EU humanitarian aid - large-scale, low-profile

Published: 12 November 2008 y., Wednesday

Humanitarinė koalicija
Every year, the EU's rapid aid response helps over 18m people deal with the fall-out of conflicts, natural disasters and freak weather.

“It was evening and you could hear the fighting. A man with a gun came and told us we had to leave.” Shamiana, a girl from Qarabagh, 30 km from Kabul in Afghanistan, had to flee the village with her family. They walked for several days before reaching a refugee camp in Pakistan.

In the camp, workers from ECHO , the EU's humanitarian aid office, assessed the refugees' most urgent needs to make sure aid was used to greatest effect. They saw to it that the refugees had food, shelter, medical attention, drinking water and pyschological support - and made sure that families were kept together.

When a crisis breaks, ECHO must mount a rapid reponse - witness the €4m in aid already released to help the 250 000 people displaced by the fighting in the Democratic Republic of Congo.

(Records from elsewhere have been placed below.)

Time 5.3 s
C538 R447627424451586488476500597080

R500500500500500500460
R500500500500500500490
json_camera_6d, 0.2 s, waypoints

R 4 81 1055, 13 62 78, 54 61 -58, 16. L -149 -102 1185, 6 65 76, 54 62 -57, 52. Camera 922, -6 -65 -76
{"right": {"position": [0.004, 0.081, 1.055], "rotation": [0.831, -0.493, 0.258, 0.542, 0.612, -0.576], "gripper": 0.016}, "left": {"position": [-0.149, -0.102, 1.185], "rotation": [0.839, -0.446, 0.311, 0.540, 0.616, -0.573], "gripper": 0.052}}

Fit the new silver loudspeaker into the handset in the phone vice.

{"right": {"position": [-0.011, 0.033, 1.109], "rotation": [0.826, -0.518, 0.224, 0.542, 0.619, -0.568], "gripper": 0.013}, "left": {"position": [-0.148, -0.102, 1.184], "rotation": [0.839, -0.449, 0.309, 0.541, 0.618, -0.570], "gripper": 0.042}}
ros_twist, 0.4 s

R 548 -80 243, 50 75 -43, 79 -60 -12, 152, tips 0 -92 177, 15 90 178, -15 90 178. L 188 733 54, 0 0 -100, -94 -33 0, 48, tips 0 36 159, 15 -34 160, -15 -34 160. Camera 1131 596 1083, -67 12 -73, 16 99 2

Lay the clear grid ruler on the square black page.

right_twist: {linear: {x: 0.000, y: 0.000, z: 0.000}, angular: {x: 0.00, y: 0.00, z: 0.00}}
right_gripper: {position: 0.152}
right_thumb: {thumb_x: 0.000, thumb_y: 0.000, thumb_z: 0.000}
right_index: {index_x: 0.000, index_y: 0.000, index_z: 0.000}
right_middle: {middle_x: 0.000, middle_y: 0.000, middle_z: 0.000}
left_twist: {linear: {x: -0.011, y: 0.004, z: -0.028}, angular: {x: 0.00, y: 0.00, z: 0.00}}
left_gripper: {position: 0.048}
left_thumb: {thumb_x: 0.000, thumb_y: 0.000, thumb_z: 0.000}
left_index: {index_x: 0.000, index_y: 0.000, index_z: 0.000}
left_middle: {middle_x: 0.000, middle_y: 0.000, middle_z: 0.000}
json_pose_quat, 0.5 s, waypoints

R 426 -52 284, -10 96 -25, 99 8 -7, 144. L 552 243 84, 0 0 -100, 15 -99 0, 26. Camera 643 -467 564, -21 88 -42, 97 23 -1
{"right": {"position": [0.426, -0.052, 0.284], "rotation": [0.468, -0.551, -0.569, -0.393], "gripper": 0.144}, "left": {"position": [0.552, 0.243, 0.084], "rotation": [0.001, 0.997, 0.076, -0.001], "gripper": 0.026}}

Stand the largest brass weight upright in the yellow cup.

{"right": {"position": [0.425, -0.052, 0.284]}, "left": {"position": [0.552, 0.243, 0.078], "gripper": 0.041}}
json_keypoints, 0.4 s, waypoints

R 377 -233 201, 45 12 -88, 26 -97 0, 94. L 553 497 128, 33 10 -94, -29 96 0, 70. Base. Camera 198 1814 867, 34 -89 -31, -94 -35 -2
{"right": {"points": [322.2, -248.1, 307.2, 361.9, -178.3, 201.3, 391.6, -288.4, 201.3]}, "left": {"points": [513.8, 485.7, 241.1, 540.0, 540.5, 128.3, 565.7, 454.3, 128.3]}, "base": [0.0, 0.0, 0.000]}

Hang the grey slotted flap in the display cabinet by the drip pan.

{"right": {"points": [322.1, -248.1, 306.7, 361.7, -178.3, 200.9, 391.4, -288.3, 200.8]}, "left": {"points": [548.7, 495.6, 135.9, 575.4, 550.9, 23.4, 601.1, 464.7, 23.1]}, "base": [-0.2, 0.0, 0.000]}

This year, the EU has allocated over €700m to humanitarian aid – more than any other donor. For reasons of neutrality and effectiveness, ECHO doesn't intervene directly but funds local initiatives through partner organisations – a low-key approach that doesn't often make the headlines.

Four years on, Shamiana and her family are back in their village. They returned to find their house destroyed and the surrounding fields riddled with landmines. But they have received food aid from the EU, which has also provided funds for them to rebuild their house and paid for mine clearance.

As soldiers become more involved in delivering humanitarian aid, aid workers are not always seen as neutral in conflict situations and increasingly come under attack.

That doesn't deter Isabelle D'Haudt, who works for ECHO in Kabul. “It just makes what we are doing seem all the more relevant. We are there to make a well-focussed short-term impact - quickly. And we can't afford to get it wrong.”

As well as giving humanitarian aid, the EU is working to reduce poverty through its development work - the focus of the European development days to be held on 15-17 November in Strasbourg.